Ulrich turned away and pretended to busy himself with a length of dyed cloth, so as not to meet Nikolaus’ miserable eyes. “I’m sorry,” he said. “I have my business to tend to.” Three journeyman dyers, constantly in need of instruction and correction. A roof that needed mending. Taxes to be paid. He sighed.
“There is one more thing,” said Agnes. “Bechte daughter of Wolfgang lies grievously ill.”
Ulrich’s head snapped around at that name. “Bechte?” She had been too young to marry when he was forced to leave.
“Bechte. She has the lung fever.” Agnes’ expression was knowing, but sympathetic. “She asked specially for you.”

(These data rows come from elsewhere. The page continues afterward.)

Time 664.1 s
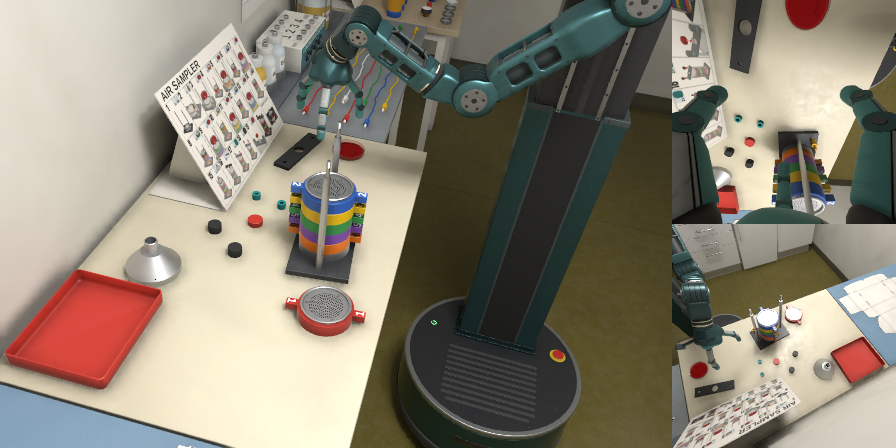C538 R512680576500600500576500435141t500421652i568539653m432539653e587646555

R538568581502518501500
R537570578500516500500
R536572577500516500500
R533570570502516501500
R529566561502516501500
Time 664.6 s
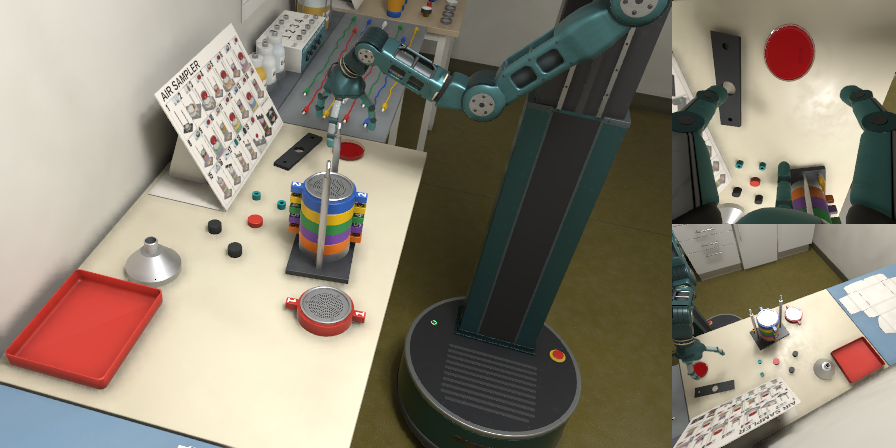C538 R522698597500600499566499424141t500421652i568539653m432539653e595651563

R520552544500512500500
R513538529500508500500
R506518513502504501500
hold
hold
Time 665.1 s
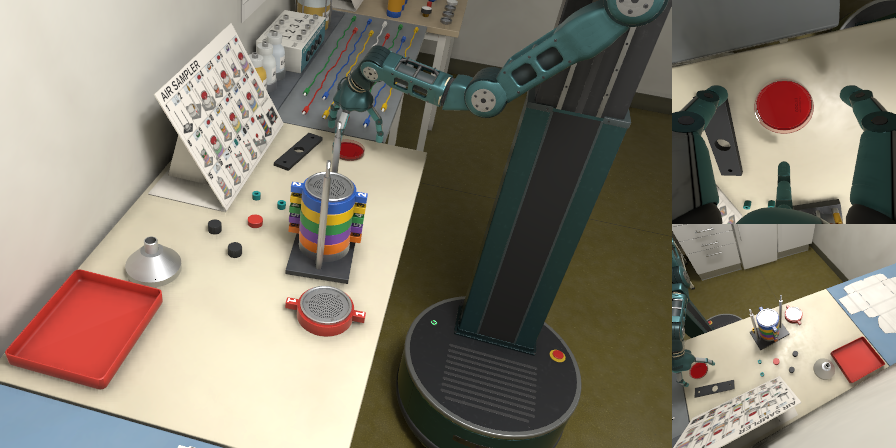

They left for Lannesdorf that very day.
-o0o-
Agnes the widow of Friedrich lived with her family in a typical two-room peasant cottage, with wattle and daub walls, a dirt floor, and a roof of thatched straw. By comparison with Ulrich’s three-story house in Auerberg, it was little more than a box made of sticks held together with mud. It lacked windows, chairs, and chimney; smoke from the hearth-fire exited through a simple hole in the roof. “Mind the wall, there,” she said as they entered. “You could put your elbow right through it if you’re not careful. We keep trying to patch it up, but in this weather nothing ever dries.”
Ulrich dropped his traveling bag on the table. “Take me to Bechte,” he said. “I must see her at once.”
Agnes’ son Michel looked up at that, his eyes wide. “Oh, sir... you may see her, but I fear she cannot see you.”